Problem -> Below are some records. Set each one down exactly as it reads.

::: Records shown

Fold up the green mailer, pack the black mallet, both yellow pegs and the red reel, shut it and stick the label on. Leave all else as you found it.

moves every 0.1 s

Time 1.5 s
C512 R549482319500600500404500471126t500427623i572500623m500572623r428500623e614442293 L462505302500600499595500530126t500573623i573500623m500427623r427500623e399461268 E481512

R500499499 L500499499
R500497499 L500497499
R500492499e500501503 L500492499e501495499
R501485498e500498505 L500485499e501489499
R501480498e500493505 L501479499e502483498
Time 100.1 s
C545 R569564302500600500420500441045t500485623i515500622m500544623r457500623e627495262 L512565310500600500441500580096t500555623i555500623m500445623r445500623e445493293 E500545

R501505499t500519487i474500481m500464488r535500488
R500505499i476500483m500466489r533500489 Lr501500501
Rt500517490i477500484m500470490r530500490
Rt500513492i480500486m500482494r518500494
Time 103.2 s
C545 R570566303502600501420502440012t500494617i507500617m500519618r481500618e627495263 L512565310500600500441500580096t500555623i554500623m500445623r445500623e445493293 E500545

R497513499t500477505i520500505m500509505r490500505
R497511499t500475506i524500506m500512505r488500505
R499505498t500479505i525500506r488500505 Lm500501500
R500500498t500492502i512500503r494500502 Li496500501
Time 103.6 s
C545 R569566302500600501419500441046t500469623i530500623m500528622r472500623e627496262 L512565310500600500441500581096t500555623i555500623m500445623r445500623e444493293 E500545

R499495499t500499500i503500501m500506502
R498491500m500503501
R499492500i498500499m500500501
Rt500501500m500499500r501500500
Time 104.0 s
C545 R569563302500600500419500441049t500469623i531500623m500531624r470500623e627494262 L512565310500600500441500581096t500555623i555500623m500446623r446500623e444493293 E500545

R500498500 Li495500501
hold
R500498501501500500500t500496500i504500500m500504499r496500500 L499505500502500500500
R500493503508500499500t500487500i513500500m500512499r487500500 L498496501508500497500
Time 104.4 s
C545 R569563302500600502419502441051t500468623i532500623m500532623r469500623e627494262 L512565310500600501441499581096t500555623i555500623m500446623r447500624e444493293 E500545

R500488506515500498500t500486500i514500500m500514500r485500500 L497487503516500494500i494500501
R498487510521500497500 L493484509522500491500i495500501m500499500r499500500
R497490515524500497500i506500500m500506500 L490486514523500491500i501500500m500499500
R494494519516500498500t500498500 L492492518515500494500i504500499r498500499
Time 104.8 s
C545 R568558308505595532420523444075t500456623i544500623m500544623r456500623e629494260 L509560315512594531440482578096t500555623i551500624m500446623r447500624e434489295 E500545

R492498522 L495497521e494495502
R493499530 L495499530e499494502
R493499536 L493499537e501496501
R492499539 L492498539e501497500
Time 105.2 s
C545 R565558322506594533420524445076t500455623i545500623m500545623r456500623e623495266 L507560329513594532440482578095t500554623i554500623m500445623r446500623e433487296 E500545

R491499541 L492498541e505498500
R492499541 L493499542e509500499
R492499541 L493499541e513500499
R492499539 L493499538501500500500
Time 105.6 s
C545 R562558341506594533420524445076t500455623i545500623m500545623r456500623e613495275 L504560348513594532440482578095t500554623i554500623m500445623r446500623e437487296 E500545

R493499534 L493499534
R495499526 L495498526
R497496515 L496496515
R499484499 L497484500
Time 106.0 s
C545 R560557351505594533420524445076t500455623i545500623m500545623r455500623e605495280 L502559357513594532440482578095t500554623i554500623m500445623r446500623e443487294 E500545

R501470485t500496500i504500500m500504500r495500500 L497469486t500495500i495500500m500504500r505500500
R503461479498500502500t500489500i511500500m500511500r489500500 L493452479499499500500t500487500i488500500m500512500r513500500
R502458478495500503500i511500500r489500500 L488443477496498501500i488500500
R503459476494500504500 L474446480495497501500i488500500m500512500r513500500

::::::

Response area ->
Fold up the green mailer, pack the black mallet, both yellow pegs and the red reel, shut it and stick the label on. Leave all else as you found it.

moves every 0.1 s

Time 1.5 s
C512 R549482319500600500404500471126t500427623i572500623m500572623r428500623e614442293 L462505302500600499595500530126t500573623i573500623m500427623r427500623e399461268 E481512

R500499499 L500499499
R500497499 L500497499
R500492499e500501503 L500492499e501495499
R501485498e500498505 L500485499e501489499
R501480498e500493505 L501479499e502483498
Time 100.1 s
C545 R569564302500600500420500441045t500485623i515500622m500544623r457500623e627495262 L512565310500600500441500580096t500555623i555500623m500445623r445500623e445493293 E500545

R501505499t500519487i474500481m500464488r535500488
R500505499i476500483m500466489r533500489 Lr501500501
Rt500517490i477500484m500470490r530500490
Rt500513492i480500486m500482494r518500494
Time 103.2 s
C545 R570566303502600501420502440012t500494617i507500617m500519618r481500618e627495263 L512565310500600500441500580096t500555623i554500623m500445623r445500623e445493293 E500545

R497513499t500477505i520500505m500509505r490500505
R497511499t500475506i524500506m500512505r488500505
R499505498t500479505i525500506r488500505 Lm500501500
R500500498t500492502i512500503r494500502 Li496500501
Time 103.6 s
C545 R569566302500600501419500441046t500469623i530500623m500528622r472500623e627496262 L512565310500600500441500581096t500555623i555500623m500445623r445500623e444493293 E500545

R499495499t500499500i503500501m500506502
R498491500m500503501
R499492500i498500499m500500501
Rt500501500m500499500r501500500
Time 104.0 s
C545 R569563302500600500419500441049t500469623i531500623m500531624r470500623e627494262 L512565310500600500441500581096t500555623i555500623m500446623r446500623e444493293 E500545

R500498500 Li495500501
hold
R500498501501500500500t500496500i504500500m500504499r496500500 L499505500502500500500
R500493503508500499500t500487500i513500500m500512499r487500500 L498496501508500497500
Time 104.4 s
C545 R569563302500600502419502441051t500468623i532500623m500532623r469500623e627494262 L512565310500600501441499581096t500555623i555500623m500446623r447500624e444493293 E500545

R500488506515500498500t500486500i514500500m500514500r485500500 L497487503516500494500i494500501
R498487510521500497500 L493484509522500491500i495500501m500499500r499500500
R497490515524500497500i506500500m500506500 L490486514523500491500i501500500m500499500
R494494519516500498500t500498500 L492492518515500494500i504500499r498500499
Time 104.8 s
C545 R568558308505595532420523444075t500456623i544500623m500544623r456500623e629494260 L509560315512594531440482578096t500555623i551500624m500446623r447500624e434489295 E500545

R492498522 L495497521e494495502
R493499530 L495499530e499494502
R493499536 L493499537e501496501
R492499539 L492498539e501497500
Time 105.2 s
C545 R565558322506594533420524445076t500455623i545500623m500545623r456500623e623495266 L507560329513594532440482578095t500554623i554500623m500445623r446500623e433487296 E500545

R491499541 L492498541e505498500
R492499541 L493499542e509500499
R492499541 L493499541e513500499
R492499539 L493499538501500500500
Time 105.6 s
C545 R562558341506594533420524445076t500455623i545500623m500545623r456500623e613495275 L504560348513594532440482578095t500554623i554500623m500445623r446500623e437487296 E500545

R493499534 L493499534
R495499526 L495498526
R497496515 L496496515
R499484499 L497484500
Time 106.0 s
C545 R560557351505594533420524445076t500455623i545500623m500545623r455500623e605495280 L502559357513594532440482578095t500554623i554500623m500445623r446500623e443487294 E500545

R501470485t500496500i504500500m500504500r495500500 L497469486t500495500i495500500m500504500r505500500
R503461479498500502500t500489500i511500500m500511500r489500500 L493452479499499500500t500487500i488500500m500512500r513500500
R502458478495500503500i511500500r489500500 L488443477496498501500i488500500
R503459476494500504500 L474446480495497501500i488500500m500512500r513500500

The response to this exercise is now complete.